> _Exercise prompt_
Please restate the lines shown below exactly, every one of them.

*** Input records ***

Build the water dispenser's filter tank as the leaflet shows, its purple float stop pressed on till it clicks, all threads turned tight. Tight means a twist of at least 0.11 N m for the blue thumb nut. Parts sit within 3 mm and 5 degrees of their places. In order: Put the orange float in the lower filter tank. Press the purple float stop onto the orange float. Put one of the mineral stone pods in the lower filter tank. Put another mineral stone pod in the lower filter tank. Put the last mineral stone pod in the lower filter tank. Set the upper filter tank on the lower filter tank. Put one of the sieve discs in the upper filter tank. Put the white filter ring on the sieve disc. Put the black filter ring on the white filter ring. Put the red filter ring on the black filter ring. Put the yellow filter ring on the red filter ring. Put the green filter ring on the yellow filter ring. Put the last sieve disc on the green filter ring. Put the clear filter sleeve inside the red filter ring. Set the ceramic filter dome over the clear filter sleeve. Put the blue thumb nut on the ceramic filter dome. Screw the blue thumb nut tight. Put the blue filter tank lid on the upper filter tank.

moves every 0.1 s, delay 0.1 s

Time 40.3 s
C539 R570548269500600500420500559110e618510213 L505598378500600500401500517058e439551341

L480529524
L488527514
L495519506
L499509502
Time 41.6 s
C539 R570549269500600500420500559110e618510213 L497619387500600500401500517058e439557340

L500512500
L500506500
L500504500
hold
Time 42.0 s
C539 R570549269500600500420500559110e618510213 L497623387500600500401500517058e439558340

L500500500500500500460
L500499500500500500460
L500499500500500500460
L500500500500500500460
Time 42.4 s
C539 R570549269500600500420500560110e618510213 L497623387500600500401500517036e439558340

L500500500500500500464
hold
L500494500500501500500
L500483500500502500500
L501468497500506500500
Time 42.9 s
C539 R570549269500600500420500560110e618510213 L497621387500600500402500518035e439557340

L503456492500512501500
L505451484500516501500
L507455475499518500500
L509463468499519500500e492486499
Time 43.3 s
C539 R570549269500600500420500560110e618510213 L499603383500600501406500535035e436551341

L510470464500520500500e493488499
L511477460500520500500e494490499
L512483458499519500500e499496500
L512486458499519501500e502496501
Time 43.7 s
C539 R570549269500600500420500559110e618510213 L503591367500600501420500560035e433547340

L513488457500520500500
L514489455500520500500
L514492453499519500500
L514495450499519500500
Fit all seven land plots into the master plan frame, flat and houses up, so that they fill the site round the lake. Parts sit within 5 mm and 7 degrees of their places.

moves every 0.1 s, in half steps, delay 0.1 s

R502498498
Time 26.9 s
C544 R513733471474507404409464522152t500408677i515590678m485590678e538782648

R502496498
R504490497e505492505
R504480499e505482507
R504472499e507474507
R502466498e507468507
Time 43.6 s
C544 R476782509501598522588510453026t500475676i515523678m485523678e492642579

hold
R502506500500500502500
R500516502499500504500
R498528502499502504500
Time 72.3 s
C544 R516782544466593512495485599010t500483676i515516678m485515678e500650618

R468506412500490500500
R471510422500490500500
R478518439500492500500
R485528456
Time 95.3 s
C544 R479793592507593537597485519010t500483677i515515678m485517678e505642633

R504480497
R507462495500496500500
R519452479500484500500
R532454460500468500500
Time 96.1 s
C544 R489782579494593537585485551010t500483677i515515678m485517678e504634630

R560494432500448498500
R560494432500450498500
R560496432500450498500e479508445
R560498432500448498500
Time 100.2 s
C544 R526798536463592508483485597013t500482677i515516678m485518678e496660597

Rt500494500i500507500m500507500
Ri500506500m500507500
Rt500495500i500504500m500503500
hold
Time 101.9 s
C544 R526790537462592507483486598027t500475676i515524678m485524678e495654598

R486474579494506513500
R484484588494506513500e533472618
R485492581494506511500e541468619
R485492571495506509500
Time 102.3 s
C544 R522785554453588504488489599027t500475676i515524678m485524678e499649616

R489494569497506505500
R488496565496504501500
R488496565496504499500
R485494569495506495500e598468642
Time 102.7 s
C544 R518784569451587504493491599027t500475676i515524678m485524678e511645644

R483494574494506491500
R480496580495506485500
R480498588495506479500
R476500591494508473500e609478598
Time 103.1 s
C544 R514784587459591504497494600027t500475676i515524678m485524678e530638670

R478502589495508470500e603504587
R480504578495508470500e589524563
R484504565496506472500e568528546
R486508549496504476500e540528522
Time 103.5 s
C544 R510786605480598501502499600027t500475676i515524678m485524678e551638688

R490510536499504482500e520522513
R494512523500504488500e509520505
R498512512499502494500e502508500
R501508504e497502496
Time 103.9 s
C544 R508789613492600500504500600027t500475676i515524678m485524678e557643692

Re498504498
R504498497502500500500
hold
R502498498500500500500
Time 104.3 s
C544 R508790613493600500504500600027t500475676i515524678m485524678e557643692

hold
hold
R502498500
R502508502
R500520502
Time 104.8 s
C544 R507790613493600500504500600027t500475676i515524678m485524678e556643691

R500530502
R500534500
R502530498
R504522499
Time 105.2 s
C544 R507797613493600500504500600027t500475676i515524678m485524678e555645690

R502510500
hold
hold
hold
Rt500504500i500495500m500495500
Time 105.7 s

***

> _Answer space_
Build the water dispenser's filter tank as the leaflet shows, its purple float stop pressed on till it clicks, all threads turned tight. Tight means a twist of at least 0.11 N m for the blue thumb nut. Parts sit within 3 mm and 5 degrees of their places. In order: Put the orange float in the lower filter tank. Press the purple float stop onto the orange float. Put one of the mineral stone pods in the lower filter tank. Put another mineral stone pod in the lower filter tank. Put the last mineral stone pod in the lower filter tank. Set the upper filter tank on the lower filter tank. Put one of the sieve discs in the upper filter tank. Put the white filter ring on the sieve disc. Put the black filter ring on the white filter ring. Put the red filter ring on the black filter ring. Put the yellow filter ring on the red filter ring. Put the green filter ring on the yellow filter ring. Put the last sieve disc on the green filter ring. Put the clear filter sleeve inside the red filter ring. Set the ceramic filter dome over the clear filter sleeve. Put the blue thumb nut on the ceramic filter dome. Screw the blue thumb nut tight. Put the blue filter tank lid on the upper filter tank.

moves every 0.1 s, delay 0.1 s

Time 40.3 s
C539 R570548269500600500420500559110e618510213 L505598378500600500401500517058e439551341

L480529524
L488527514
L495519506
L499509502
Time 41.6 s
C539 R570549269500600500420500559110e618510213 L497619387500600500401500517058e439557340

L500512500
L500506500
L500504500
hold
Time 42.0 s
C539 R570549269500600500420500559110e618510213 L497623387500600500401500517058e439558340

L500500500500500500460
L500499500500500500460
L500499500500500500460
L500500500500500500460
Time 42.4 s
C539 R570549269500600500420500560110e618510213 L497623387500600500401500517036e439558340

L500500500500500500464
hold
L500494500500501500500
L500483500500502500500
L501468497500506500500
Time 42.9 s
C539 R570549269500600500420500560110e618510213 L497621387500600500402500518035e439557340

L503456492500512501500
L505451484500516501500
L507455475499518500500
L509463468499519500500e492486499
Time 43.3 s
C539 R570549269500600500420500560110e618510213 L499603383500600501406500535035e436551341

L510470464500520500500e493488499
L511477460500520500500e494490499
L512483458499519500500e499496500
L512486458499519501500e502496501
Time 43.7 s
C539 R570549269500600500420500559110e618510213 L503591367500600501420500560035e433547340

L513488457500520500500
L514489455500520500500
L514492453499519500500
L514495450499519500500
Fit all seven land plots into the master plan frame, flat and houses up, so that they fill the site round the lake. Parts sit within 5 mm and 7 degrees of their places.

moves every 0.1 s, in half steps, delay 0.1 s

R502498498
Time 26.9 s
C544 R513733471474507404409464522152t500408677i515590678m485590678e538782648

R502496498
R504490497e505492505
R504480499e505482507
R504472499e507474507
R502466498e507468507
Time 43.6 s
C544 R476782509501598522588510453026t500475676i515523678m485523678e492642579

hold
R502506500500500502500
R500516502499500504500
R498528502499502504500
Time 72.3 s
C544 R516782544466593512495485599010t500483676i515516678m485515678e500650618

R468506412500490500500
R471510422500490500500
R478518439500492500500
R485528456
Time 95.3 s
C544 R479793592507593537597485519010t500483677i515515678m485517678e505642633

R504480497
R507462495500496500500
R519452479500484500500
R532454460500468500500
Time 96.1 s
C544 R489782579494593537585485551010t500483677i515515678m485517678e504634630

R560494432500448498500
R560494432500450498500
R560496432500450498500e479508445
R560498432500448498500
Time 100.2 s
C544 R526798536463592508483485597013t500482677i515516678m485518678e496660597

Rt500494500i500507500m500507500
Ri500506500m500507500
Rt500495500i500504500m500503500
hold
Time 101.9 s
C544 R526790537462592507483486598027t500475676i515524678m485524678e495654598

R486474579494506513500
R484484588494506513500e533472618
R485492581494506511500e541468619
R485492571495506509500
Time 102.3 s
C544 R522785554453588504488489599027t500475676i515524678m485524678e499649616

R489494569497506505500
R488496565496504501500
R488496565496504499500
R485494569495506495500e598468642
Time 102.7 s
C544 R518784569451587504493491599027t500475676i515524678m485524678e511645644

R483494574494506491500
R480496580495506485500
R480498588495506479500
R476500591494508473500e609478598
Time 103.1 s
C544 R514784587459591504497494600027t500475676i515524678m485524678e530638670

R478502589495508470500e603504587
R480504578495508470500e589524563
R484504565496506472500e568528546
R486508549496504476500e540528522
Time 103.5 s
C544 R510786605480598501502499600027t500475676i515524678m485524678e551638688

R490510536499504482500e520522513
R494512523500504488500e509520505
R498512512499502494500e502508500
R501508504e497502496
Time 103.9 s
C544 R508789613492600500504500600027t500475676i515524678m485524678e557643692

Re498504498
R504498497502500500500
hold
R502498498500500500500
Time 104.3 s
C544 R508790613493600500504500600027t500475676i515524678m485524678e557643692

hold
hold
R502498500
R502508502
R500520502
Time 104.8 s
C544 R507790613493600500504500600027t500475676i515524678m485524678e556643691

R500530502
R500534500
R502530498
R504522499
Time 105.2 s
C544 R507797613493600500504500600027t500475676i515524678m485524678e555645690

R502510500
hold
hold
hold
Rt500504500i500495500m500495500
Time 105.7 s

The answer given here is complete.